Market volatility over the past year is exemplified by the FTSE 100, which hit a record high of 7,877 points in May before touching a 28-month low in December. While the headlines have focused on the index tumbling 12.5% in 2018, its biggest fall in a decade, the 3rd of January also marked the index’s 35-year anniversary. Its membership has changed quarterly as the fortunes of constituent companies have risen and fallen.

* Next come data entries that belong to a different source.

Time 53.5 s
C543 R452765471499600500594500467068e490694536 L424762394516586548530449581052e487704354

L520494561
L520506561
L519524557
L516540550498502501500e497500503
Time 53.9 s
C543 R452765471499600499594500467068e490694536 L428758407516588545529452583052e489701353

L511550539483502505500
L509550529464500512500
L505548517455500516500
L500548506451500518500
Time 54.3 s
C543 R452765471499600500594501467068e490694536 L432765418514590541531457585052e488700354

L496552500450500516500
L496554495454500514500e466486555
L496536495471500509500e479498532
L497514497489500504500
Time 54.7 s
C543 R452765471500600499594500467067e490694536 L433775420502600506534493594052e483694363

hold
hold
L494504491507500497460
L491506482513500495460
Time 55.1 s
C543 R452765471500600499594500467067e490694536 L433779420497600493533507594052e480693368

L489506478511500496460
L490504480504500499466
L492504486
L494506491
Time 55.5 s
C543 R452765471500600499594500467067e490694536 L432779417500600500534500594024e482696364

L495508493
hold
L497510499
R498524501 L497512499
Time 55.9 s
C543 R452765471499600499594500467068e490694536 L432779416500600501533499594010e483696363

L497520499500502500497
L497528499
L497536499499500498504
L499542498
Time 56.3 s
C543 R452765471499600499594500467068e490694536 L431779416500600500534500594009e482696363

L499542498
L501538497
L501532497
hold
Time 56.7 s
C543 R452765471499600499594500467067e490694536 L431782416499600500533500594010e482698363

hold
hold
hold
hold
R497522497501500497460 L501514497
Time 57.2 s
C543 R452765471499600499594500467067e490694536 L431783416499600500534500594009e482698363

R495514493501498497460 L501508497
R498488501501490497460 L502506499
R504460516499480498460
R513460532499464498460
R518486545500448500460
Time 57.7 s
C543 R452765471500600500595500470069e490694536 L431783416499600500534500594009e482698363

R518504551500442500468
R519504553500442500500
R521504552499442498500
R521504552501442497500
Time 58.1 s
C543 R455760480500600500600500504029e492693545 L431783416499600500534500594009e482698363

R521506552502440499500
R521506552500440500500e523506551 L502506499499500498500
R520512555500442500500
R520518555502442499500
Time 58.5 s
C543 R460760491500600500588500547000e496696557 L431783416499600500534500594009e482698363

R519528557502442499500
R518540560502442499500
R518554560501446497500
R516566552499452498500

After a turbulent year, it is helpful to step back and look at what you are investing in. The FTSE 100 looks significantly different from

the 1980s: only 27 of the original 100 Great British companies are still in the index today. These include Barclays, BP, GlaxoSmithKline, Marks & Spencer and Unilever. Despite significant changes, the index has offered decent performance, with a price return of 573%

since 3 January 1984.

The changing list of constituent companies mirrors significant shifts reflecting the global economic revolution – from industrial might to digital creativity. Industrials was the largest sector in 1985, accounting for almost 24% of the index compared to just 7.8% today. The technology sector did not even exist back then.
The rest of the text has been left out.